One of the code narratives references states that Plaintiff “had to be retrieved by the director of the ED,” Brown's Notes 6, which Plaintiff interprets to be Dr. Singel, see Resp. NES Mot. Summ. J. 89-90. He disputes that Dr. Singel could have been there, based on the relevant GCH ED schedule. Id. This ignores Dr. Singel's administrative and supervisory responsibilities but is ultimately immaterial as it does not affect the first code narrative, which Dr. Wexler thought also demonstrated poor leadership and provided a reason to terminate Plaintiff. See Wexler Decl. ¶ 17.
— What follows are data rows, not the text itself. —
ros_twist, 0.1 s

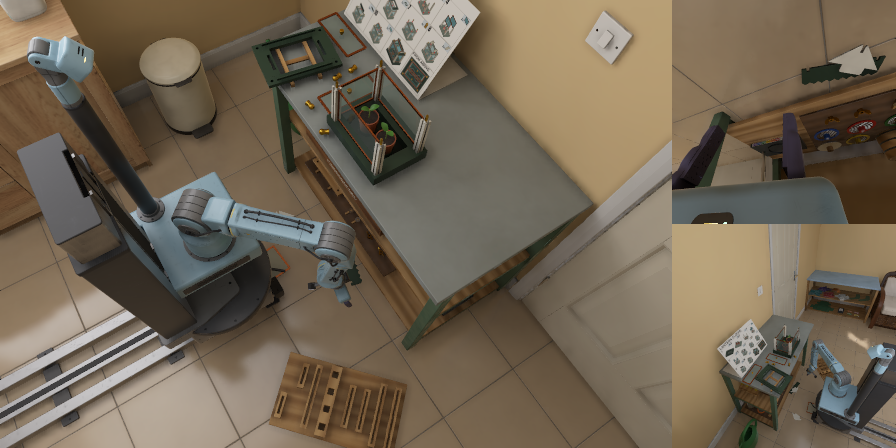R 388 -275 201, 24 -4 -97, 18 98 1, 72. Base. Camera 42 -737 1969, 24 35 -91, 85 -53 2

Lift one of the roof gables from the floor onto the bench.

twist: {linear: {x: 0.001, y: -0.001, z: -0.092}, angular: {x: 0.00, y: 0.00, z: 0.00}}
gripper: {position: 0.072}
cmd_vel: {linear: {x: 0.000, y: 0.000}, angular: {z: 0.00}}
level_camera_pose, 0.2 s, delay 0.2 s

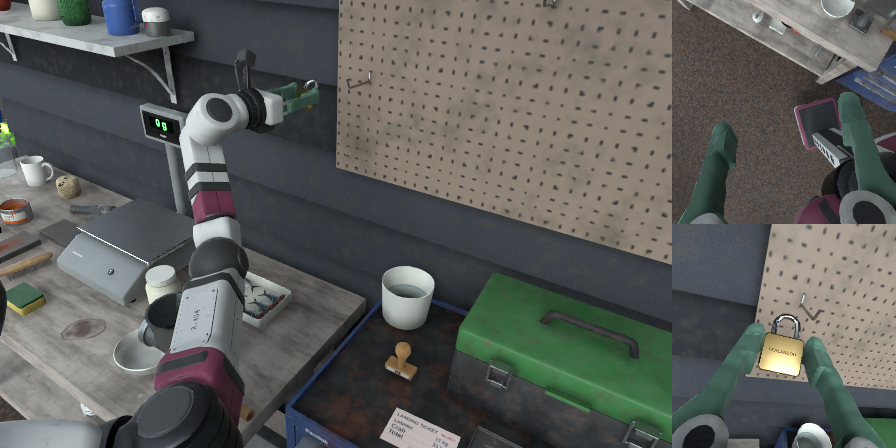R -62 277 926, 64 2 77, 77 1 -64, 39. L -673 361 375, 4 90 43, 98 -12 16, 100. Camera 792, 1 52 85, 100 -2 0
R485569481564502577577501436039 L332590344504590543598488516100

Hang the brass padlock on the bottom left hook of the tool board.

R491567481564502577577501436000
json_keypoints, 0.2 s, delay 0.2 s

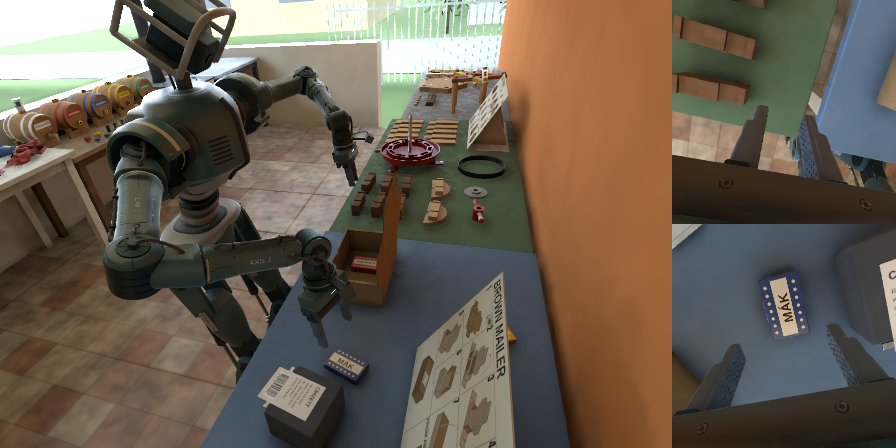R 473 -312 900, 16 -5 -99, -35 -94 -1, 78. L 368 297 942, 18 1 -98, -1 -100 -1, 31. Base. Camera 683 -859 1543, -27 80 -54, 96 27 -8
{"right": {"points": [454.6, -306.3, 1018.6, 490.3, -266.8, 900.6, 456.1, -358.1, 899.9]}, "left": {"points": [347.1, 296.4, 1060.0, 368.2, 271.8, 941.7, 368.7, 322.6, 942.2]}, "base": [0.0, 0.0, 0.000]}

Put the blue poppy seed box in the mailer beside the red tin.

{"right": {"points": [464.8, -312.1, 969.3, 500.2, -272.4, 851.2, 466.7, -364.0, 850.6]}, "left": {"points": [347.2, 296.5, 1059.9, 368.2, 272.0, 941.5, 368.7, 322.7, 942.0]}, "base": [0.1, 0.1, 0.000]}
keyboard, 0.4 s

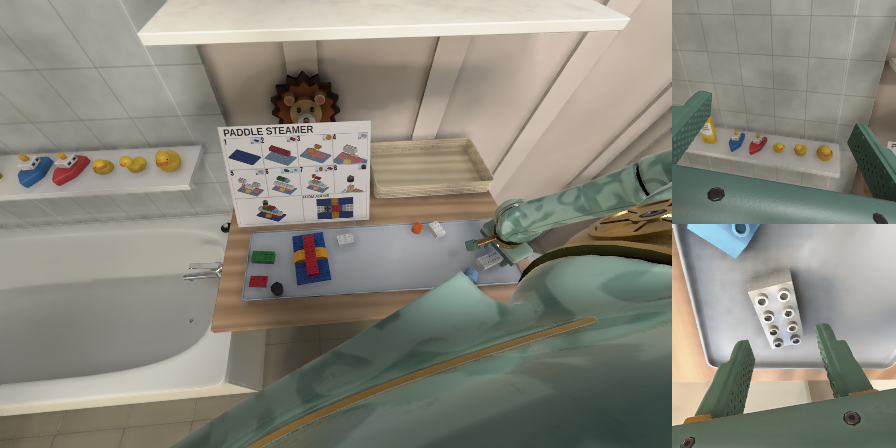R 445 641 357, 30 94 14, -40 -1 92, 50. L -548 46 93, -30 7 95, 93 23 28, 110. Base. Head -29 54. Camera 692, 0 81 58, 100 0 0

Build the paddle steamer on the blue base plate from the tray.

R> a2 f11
All that is left is the suspicious timeline. See Resp. NES Mot. Summ. J. 106-07. The ET tube incident, stress test incident, and code narratives were only surfaced after the decisionmakers had already met twice to discuss Plaintiff's termination. A reasonable jury might be tempted to find this suspicious and a sign that Plaintiff's “termination seemed to be predetermined.” See Vichio, 88 F.4th at 692. However, some concerns predated the meetings that precipitated Plaintiff's removal from the GCH ED schedule, such as the EMR issues, his speed, and his overall effectiveness. It would be unreasonable for a jury to infer discriminatory intent from the act of documenting existing concerns in anticipation of justifying a termination. Cf. Khungar, 985 F.3d at 575. Without more compelling and competent circumstantial evidence, Plaintiff cannot convince a reasonable jury that NES's decisionmakers did not honestly believe that their stated reasons for terminating Plaintiff's Physician Agreement were legitimate, non-discriminatory reasons.
CONCLUSION
Accordingly, NES's Combined Motion and Memorandum of Law in Support of Summary Judgment, ECF No. 35, is GRANTED, GCH's Motion for Summary Judgment, ECF No. 36, is GRANTED, and Plaintiff's Motion to Strike Opinions and Hearsay in Declaration of Steven Wexler, M.D. and All References Thereto in NES's Summary Judgment Papers, and for the Imposition of Rule 37(c)(1) Sanctions, ECF No. 41, is DENIED. The Clerk is directed to enter judgment and close the case.